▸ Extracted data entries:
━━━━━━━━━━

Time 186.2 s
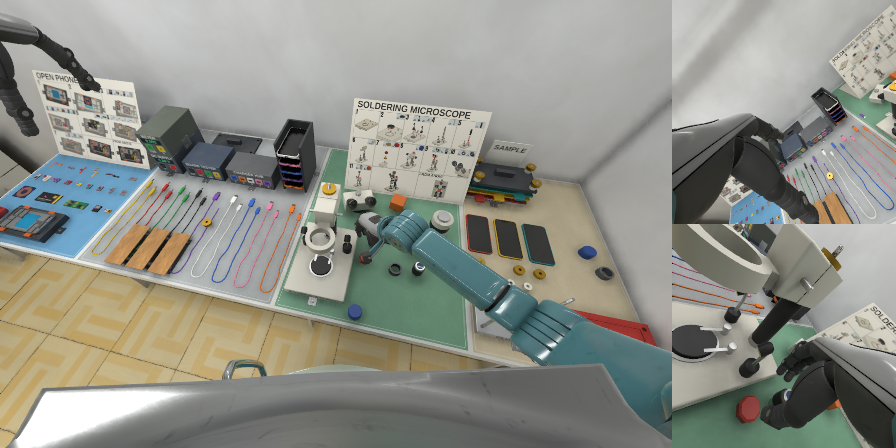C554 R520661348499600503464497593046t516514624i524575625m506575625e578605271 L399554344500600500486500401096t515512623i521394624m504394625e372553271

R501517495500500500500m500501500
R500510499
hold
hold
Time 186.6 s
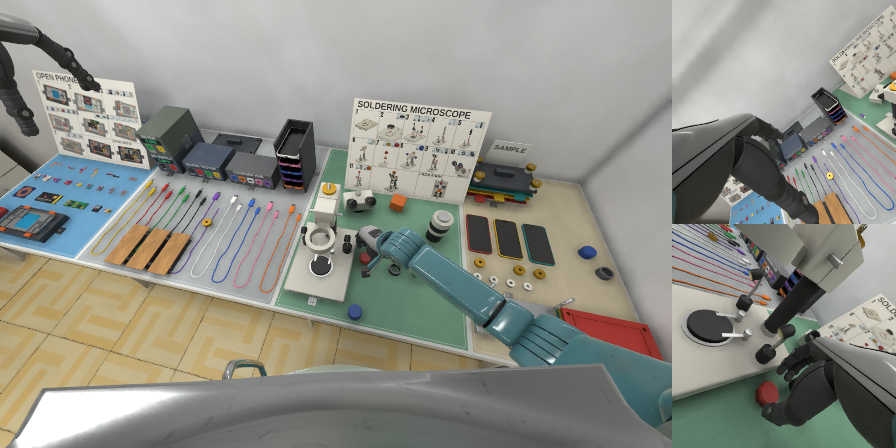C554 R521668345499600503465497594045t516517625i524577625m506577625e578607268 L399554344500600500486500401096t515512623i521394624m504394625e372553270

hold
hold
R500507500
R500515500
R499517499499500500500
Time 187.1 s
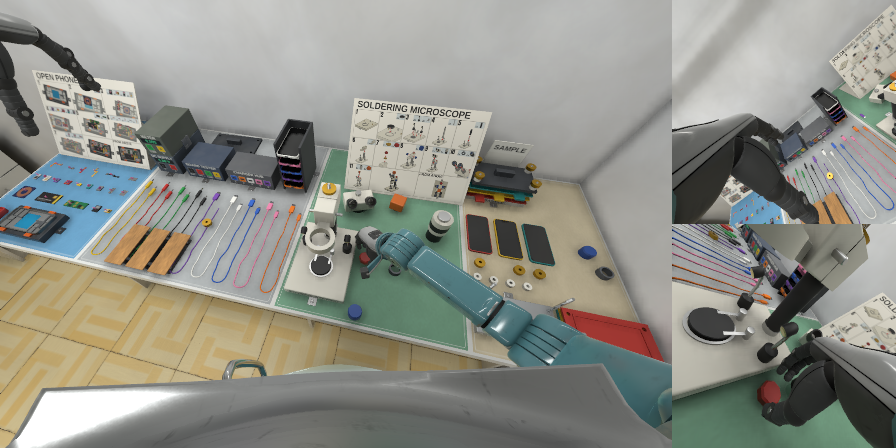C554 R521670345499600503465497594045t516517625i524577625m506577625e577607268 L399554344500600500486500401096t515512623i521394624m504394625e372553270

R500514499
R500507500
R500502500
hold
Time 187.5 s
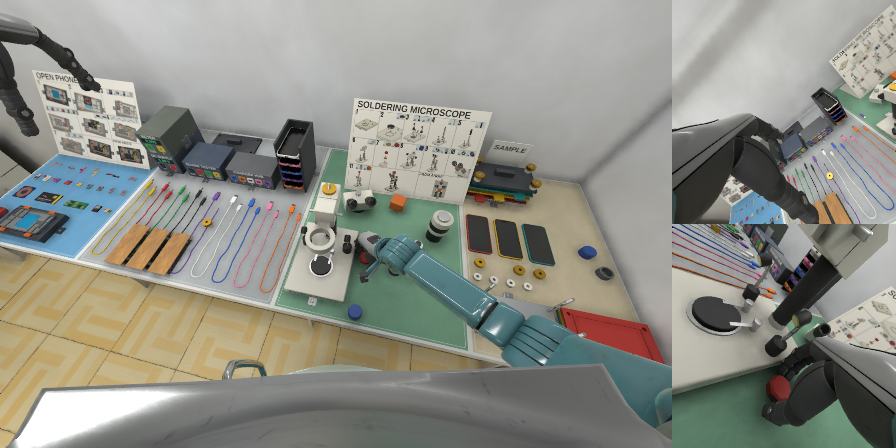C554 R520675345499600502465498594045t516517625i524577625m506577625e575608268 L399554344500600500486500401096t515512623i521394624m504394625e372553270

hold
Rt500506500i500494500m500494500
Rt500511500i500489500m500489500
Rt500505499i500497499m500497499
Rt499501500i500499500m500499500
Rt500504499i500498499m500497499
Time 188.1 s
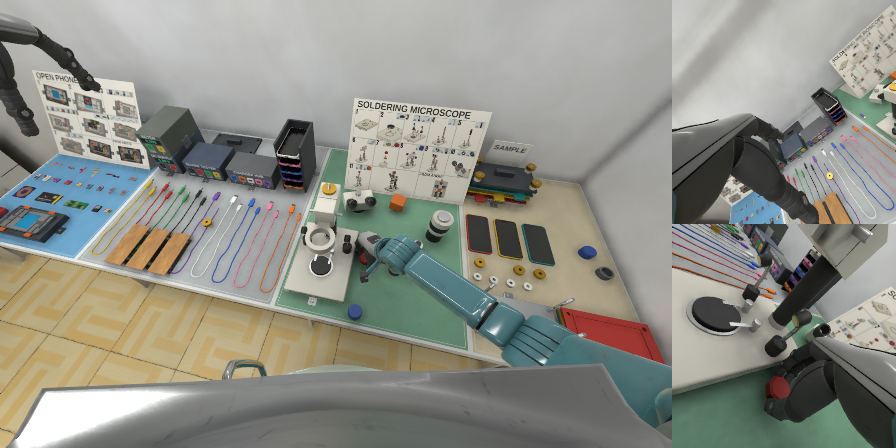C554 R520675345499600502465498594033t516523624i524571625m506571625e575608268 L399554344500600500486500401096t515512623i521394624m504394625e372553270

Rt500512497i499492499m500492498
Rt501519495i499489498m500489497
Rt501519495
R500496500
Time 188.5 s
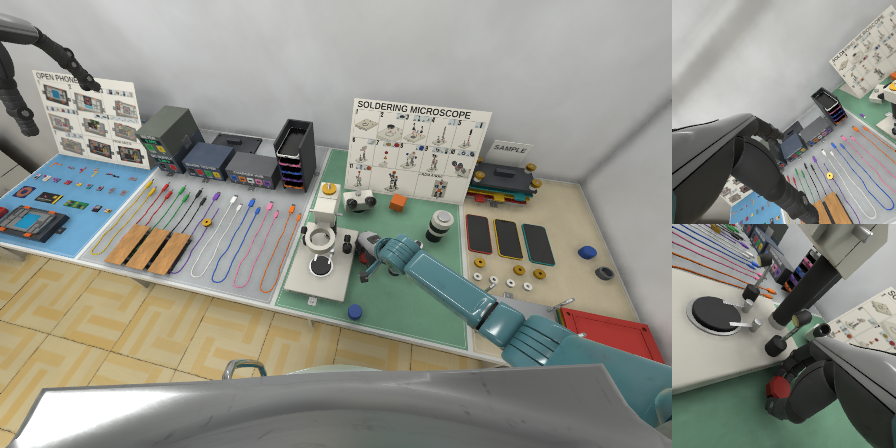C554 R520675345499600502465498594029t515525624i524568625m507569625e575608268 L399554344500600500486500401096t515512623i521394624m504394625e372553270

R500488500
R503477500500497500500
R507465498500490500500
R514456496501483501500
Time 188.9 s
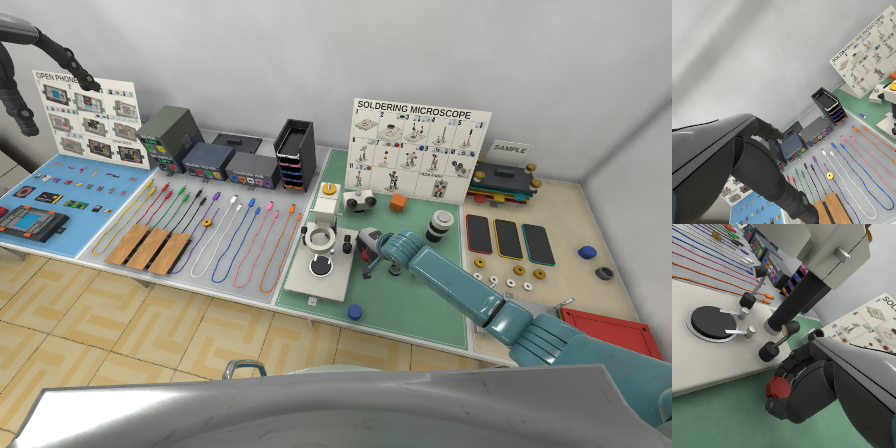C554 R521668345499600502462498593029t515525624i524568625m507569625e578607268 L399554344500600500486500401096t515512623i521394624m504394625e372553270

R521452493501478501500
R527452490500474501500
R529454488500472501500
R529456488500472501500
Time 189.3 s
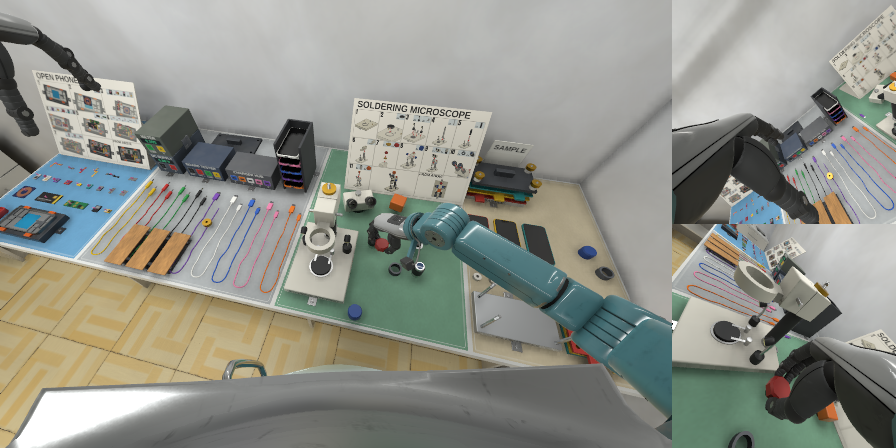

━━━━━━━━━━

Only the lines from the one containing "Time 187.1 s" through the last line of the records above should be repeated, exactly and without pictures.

Time 187.1 s
C554 R521670345499600503465497594045t516517625i524577625m506577625e577607268 L399554344500600500486500401096t515512623i521394624m504394625e372553270

R500514499
R500507500
R500502500
hold
Time 187.5 s
C554 R520675345499600502465498594045t516517625i524577625m506577625e575608268 L399554344500600500486500401096t515512623i521394624m504394625e372553270

hold
Rt500506500i500494500m500494500
Rt500511500i500489500m500489500
Rt500505499i500497499m500497499
Rt499501500i500499500m500499500
Rt500504499i500498499m500497499
Time 188.1 s
C554 R520675345499600502465498594033t516523624i524571625m506571625e575608268 L399554344500600500486500401096t515512623i521394624m504394625e372553270

Rt500512497i499492499m500492498
Rt501519495i499489498m500489497
Rt501519495
R500496500
Time 188.5 s
C554 R520675345499600502465498594029t515525624i524568625m507569625e575608268 L399554344500600500486500401096t515512623i521394624m504394625e372553270

R500488500
R503477500500497500500
R507465498500490500500
R514456496501483501500
Time 188.9 s
C554 R521668345499600502462498593029t515525624i524568625m507569625e578607268 L399554344500600500486500401096t515512623i521394624m504394625e372553270

R521452493501478501500
R527452490500474501500
R529454488500472501500
R529456488500472501500
Time 189.3 s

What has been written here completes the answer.